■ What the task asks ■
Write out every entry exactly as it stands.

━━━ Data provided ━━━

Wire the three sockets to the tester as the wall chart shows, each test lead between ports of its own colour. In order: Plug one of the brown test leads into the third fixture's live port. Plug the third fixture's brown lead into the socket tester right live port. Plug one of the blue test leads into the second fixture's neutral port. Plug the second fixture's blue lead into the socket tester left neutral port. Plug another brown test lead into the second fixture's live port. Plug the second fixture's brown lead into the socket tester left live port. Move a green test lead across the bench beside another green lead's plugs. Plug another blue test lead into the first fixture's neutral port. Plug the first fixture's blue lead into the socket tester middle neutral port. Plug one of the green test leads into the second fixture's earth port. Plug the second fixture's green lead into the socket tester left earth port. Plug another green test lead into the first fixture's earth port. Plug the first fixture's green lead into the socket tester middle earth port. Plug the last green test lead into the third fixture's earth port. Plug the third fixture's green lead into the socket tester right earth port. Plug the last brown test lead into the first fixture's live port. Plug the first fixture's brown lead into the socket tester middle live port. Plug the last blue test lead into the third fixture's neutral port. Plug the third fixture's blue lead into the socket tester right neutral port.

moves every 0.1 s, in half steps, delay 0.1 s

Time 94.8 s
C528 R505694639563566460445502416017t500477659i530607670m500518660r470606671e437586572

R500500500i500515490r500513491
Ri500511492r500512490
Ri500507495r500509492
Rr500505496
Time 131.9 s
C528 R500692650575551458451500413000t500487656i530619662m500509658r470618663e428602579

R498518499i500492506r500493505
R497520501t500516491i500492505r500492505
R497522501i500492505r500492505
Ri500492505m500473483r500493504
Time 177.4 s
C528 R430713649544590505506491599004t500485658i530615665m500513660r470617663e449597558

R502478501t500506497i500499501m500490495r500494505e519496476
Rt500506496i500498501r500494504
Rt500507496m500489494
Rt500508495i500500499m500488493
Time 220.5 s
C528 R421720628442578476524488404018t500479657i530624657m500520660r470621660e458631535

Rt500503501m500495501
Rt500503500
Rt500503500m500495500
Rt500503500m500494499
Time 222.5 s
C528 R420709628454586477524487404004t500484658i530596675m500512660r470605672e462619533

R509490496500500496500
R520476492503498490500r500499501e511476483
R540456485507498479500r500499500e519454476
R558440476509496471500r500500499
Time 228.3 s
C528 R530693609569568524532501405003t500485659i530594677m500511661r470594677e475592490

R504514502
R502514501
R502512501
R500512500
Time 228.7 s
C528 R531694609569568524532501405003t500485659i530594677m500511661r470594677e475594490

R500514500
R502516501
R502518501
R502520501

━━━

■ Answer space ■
Wire the three sockets to the tester as the wall chart shows, each test lead between ports of its own colour. In order: Plug one of the brown test leads into the third fixture's live port. Plug the third fixture's brown lead into the socket tester right live port. Plug one of the blue test leads into the second fixture's neutral port. Plug the second fixture's blue lead into the socket tester left neutral port. Plug another brown test lead into the second fixture's live port. Plug the second fixture's brown lead into the socket tester left live port. Move a green test lead across the bench beside another green lead's plugs. Plug another blue test lead into the first fixture's neutral port. Plug the first fixture's blue lead into the socket tester middle neutral port. Plug one of the green test leads into the second fixture's earth port. Plug the second fixture's green lead into the socket tester left earth port. Plug another green test lead into the first fixture's earth port. Plug the first fixture's green lead into the socket tester middle earth port. Plug the last green test lead into the third fixture's earth port. Plug the third fixture's green lead into the socket tester right earth port. Plug the last brown test lead into the first fixture's live port. Plug the first fixture's brown lead into the socket tester middle live port. Plug the last blue test lead into the third fixture's neutral port. Plug the third fixture's blue lead into the socket tester right neutral port.

moves every 0.1 s, in half steps, delay 0.1 s

Time 94.8 s
C528 R505694639563566460445502416017t500477659i530607670m500518660r470606671e437586572

R500500500i500515490r500513491
Ri500511492r500512490
Ri500507495r500509492
Rr500505496
Time 131.9 s
C528 R500692650575551458451500413000t500487656i530619662m500509658r470618663e428602579

R498518499i500492506r500493505
R497520501t500516491i500492505r500492505
R497522501i500492505r500492505
Ri500492505m500473483r500493504
Time 177.4 s
C528 R430713649544590505506491599004t500485658i530615665m500513660r470617663e449597558

R502478501t500506497i500499501m500490495r500494505e519496476
Rt500506496i500498501r500494504
Rt500507496m500489494
Rt500508495i500500499m500488493
Time 220.5 s
C528 R421720628442578476524488404018t500479657i530624657m500520660r470621660e458631535

Rt500503501m500495501
Rt500503500
Rt500503500m500495500
Rt500503500m500494499
Time 222.5 s
C528 R420709628454586477524487404004t500484658i530596675m500512660r470605672e462619533

R509490496500500496500
R520476492503498490500r500499501e511476483
R540456485507498479500r500499500e519454476
R558440476509496471500r500500499
Time 228.3 s
C528 R530693609569568524532501405003t500485659i530594677m500511661r470594677e475592490

R504514502
R502514501
R502512501
R500512500
Time 228.7 s
C528 R531694609569568524532501405003t500485659i530594677m500511661r470594677e475594490

R500514500
R502516501
R502518501
R502520501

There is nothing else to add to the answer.